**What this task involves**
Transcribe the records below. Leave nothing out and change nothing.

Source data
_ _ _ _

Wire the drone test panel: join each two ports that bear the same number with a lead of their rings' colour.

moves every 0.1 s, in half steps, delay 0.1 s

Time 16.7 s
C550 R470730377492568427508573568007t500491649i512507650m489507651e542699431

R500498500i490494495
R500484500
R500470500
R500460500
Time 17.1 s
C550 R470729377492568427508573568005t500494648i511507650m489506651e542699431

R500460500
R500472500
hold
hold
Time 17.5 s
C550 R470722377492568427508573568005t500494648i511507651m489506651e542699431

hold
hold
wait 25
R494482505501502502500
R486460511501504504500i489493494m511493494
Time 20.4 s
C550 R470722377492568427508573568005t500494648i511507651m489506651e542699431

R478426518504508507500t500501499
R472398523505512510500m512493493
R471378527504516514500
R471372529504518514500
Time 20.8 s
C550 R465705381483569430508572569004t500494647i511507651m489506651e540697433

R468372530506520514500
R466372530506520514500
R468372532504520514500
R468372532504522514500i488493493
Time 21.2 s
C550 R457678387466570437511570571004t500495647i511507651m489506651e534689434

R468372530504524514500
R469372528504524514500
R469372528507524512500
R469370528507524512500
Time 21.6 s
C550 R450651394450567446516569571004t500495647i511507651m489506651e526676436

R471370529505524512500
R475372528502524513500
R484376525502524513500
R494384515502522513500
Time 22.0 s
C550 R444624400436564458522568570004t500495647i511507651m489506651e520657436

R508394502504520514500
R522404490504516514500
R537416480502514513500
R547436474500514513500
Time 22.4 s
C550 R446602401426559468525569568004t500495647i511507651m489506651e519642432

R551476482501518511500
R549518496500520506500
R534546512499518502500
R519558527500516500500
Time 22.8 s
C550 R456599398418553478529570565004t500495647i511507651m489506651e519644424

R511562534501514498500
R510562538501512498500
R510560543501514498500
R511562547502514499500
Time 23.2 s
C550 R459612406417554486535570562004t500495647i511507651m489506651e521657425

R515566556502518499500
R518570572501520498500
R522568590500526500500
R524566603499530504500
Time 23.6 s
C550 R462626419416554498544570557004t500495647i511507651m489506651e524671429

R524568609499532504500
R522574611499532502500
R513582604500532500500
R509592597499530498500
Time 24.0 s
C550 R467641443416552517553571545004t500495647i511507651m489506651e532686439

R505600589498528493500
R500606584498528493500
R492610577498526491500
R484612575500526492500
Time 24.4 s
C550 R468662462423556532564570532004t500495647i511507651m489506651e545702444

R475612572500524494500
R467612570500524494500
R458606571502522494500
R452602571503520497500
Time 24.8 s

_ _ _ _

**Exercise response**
Wire the drone test panel: join each two ports that bear the same number with a lead of their rings' colour.

moves every 0.1 s, in half steps, delay 0.1 s

Time 16.7 s
C550 R470730377492568427508573568007t500491649i512507650m489507651e542699431

R500498500i490494495
R500484500
R500470500
R500460500
Time 17.1 s
C550 R470729377492568427508573568005t500494648i511507650m489506651e542699431

R500460500
R500472500
hold
hold
Time 17.5 s
C550 R470722377492568427508573568005t500494648i511507651m489506651e542699431

hold
hold
wait 25
R494482505501502502500
R486460511501504504500i489493494m511493494
Time 20.4 s
C550 R470722377492568427508573568005t500494648i511507651m489506651e542699431

R478426518504508507500t500501499
R472398523505512510500m512493493
R471378527504516514500
R471372529504518514500
Time 20.8 s
C550 R465705381483569430508572569004t500494647i511507651m489506651e540697433

R468372530506520514500
R466372530506520514500
R468372532504520514500
R468372532504522514500i488493493
Time 21.2 s
C550 R457678387466570437511570571004t500495647i511507651m489506651e534689434

R468372530504524514500
R469372528504524514500
R469372528507524512500
R469370528507524512500
Time 21.6 s
C550 R450651394450567446516569571004t500495647i511507651m489506651e526676436

R471370529505524512500
R475372528502524513500
R484376525502524513500
R494384515502522513500
Time 22.0 s
C550 R444624400436564458522568570004t500495647i511507651m489506651e520657436

R508394502504520514500
R522404490504516514500
R537416480502514513500
R547436474500514513500
Time 22.4 s
C550 R446602401426559468525569568004t500495647i511507651m489506651e519642432

R551476482501518511500
R549518496500520506500
R534546512499518502500
R519558527500516500500
Time 22.8 s
C550 R456599398418553478529570565004t500495647i511507651m489506651e519644424

R511562534501514498500
R510562538501512498500
R510560543501514498500
R511562547502514499500
Time 23.2 s
C550 R459612406417554486535570562004t500495647i511507651m489506651e521657425

R515566556502518499500
R518570572501520498500
R522568590500526500500
R524566603499530504500
Time 23.6 s
C550 R462626419416554498544570557004t500495647i511507651m489506651e524671429

R524568609499532504500
R522574611499532502500
R513582604500532500500
R509592597499530498500
Time 24.0 s
C550 R467641443416552517553571545004t500495647i511507651m489506651e532686439

R505600589498528493500
R500606584498528493500
R492610577498526491500
R484612575500526492500
Time 24.4 s
C550 R468662462423556532564570532004t500495647i511507651m489506651e545702444

R475612572500524494500
R467612570500524494500
R458606571502522494500
R452602571503520497500
Time 24.8 s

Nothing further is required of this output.